Beets. Contain fiber, iron, and Vitamin C. Plus, they contain betacyanin – a powerful cancer-fighting agent that has been shown to help prevent colon cancer in particular. They also contain antioxidants that have been shown to lower total cholesterol while increasing HDL (good) cholesterol!

Try marinating steamed beets in fresh lemon juice, olive oil, and fresh herbs; grate raw beets onto salads, soups, or any other dish; or simply add chunks of beet to your roasting pan when you cook up roasted veggies! (Don’t cook beets too long, since beets’ anti-cancer activity can be diminished by heat.)

Pumpkin. A serving of pumpkin has nearly 3 grams of fiber, and is packed with beta carotene – an antioxidant that can help improve immune function and reduce the risk for cancer and heart disease. Fresh pumpkin is only available in the fall and winter months, but canned pumpkin is just as healthy and available all year round.

Cut fresh peeled pumpkin into chunks and roast with a bit of olive oil, salt, and pepper; drop a generous scoop of canned pumpkin into plain pancake batter; make a soup from canned pumpkin, chicken broth, and fat free half and half; OR make a pumpkin pie.

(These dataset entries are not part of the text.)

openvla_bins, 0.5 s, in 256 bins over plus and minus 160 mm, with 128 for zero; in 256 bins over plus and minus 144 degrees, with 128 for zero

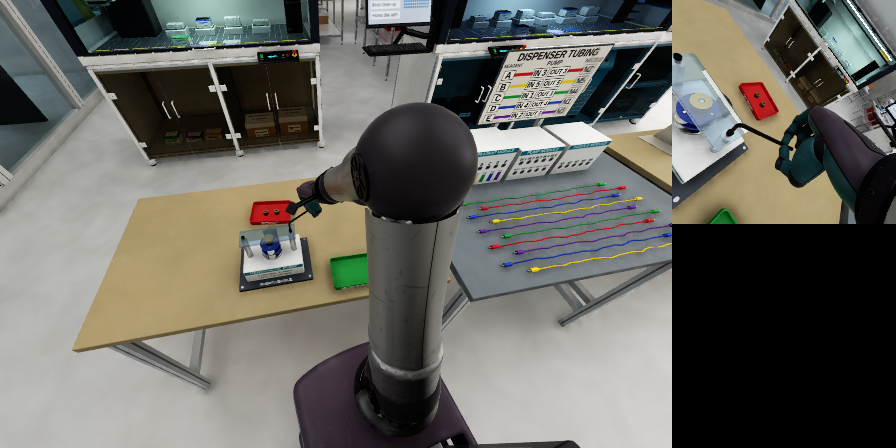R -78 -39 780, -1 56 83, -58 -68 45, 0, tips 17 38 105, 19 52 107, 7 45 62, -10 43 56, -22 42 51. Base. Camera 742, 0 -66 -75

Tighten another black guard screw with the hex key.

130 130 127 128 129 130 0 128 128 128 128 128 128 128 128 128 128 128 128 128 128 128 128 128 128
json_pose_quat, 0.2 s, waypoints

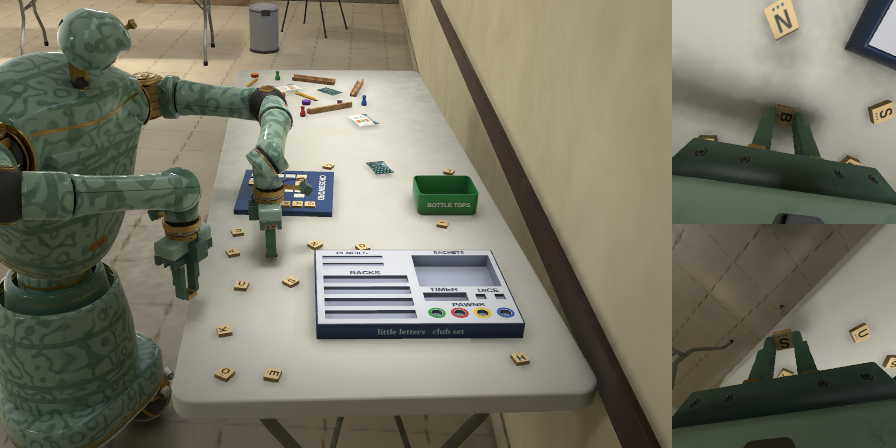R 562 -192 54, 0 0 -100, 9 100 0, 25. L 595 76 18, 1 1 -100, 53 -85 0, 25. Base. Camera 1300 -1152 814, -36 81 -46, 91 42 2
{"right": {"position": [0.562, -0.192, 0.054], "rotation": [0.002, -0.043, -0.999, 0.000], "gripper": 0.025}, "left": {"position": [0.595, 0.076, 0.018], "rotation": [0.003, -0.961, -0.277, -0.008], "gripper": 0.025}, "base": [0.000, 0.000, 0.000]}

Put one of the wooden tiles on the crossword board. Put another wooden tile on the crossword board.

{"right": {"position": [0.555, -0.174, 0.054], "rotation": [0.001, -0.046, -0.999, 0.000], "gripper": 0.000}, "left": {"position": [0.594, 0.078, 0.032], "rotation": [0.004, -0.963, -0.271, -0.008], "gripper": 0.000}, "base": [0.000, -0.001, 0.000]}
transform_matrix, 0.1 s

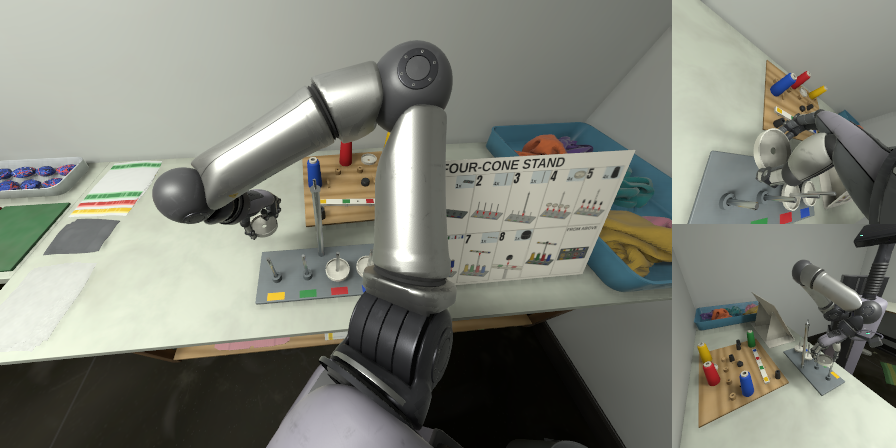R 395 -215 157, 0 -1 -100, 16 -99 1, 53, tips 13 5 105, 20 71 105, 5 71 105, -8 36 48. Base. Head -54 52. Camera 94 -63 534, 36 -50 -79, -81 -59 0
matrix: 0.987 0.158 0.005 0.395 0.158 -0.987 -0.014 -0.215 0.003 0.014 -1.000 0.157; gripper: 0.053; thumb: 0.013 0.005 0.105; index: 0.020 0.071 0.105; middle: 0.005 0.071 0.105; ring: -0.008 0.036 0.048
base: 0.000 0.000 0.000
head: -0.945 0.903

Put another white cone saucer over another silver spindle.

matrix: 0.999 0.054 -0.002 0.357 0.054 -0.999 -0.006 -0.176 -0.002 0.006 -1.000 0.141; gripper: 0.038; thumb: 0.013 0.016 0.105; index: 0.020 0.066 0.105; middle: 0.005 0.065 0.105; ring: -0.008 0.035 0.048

Eggplant. Packed with fiber, and contains Vitamins B1, B3, and B6. Plus, it contains chlorogenic acid – one of the most potent free radical scavengers you can find in a vegetable, and nasunin – a powerful antioxidant that has been shown to protect lipids in brain cells, prevent cellular damage that can lead to cancer, and help prevent rheumatoid arthritis.

Purée roasted eggplant, garlic, tahini, lemon juice and olive oil to make home-made baba ganoush that you can use in sandwiches or as a dip; add cubes eggplant to stir-fry; or again, add to a pan of roasted vegetables.

Beans. Benefits range from helping to prevent cancer and heart disease to regulating blood sugar. Plus, they’re loaded with antioxidants, protein, and fiber. Dried beans are the cheapest, but canned beans work great if you’re short on time.

Try throwing them in a pasta salad with veggies and a can of rinsed chickpeas; use kidney beans to replace half the meat you would normally use in chili; or serve canned, diced tomatoes with onion, green pepper, and black eyed peas over rice.

Bottom line. We can control our food intake and these little changes in your diet can mean a big difference later on. The best part, you’ll feel better too!

Bon Appetite.

*Robin is not a trained/certified dietician or nutritionist; she is a CHN volunteer that has done research and found eating these types of foods helped her. Always consult with your oncologist or doctor before starting a specific diet regimen.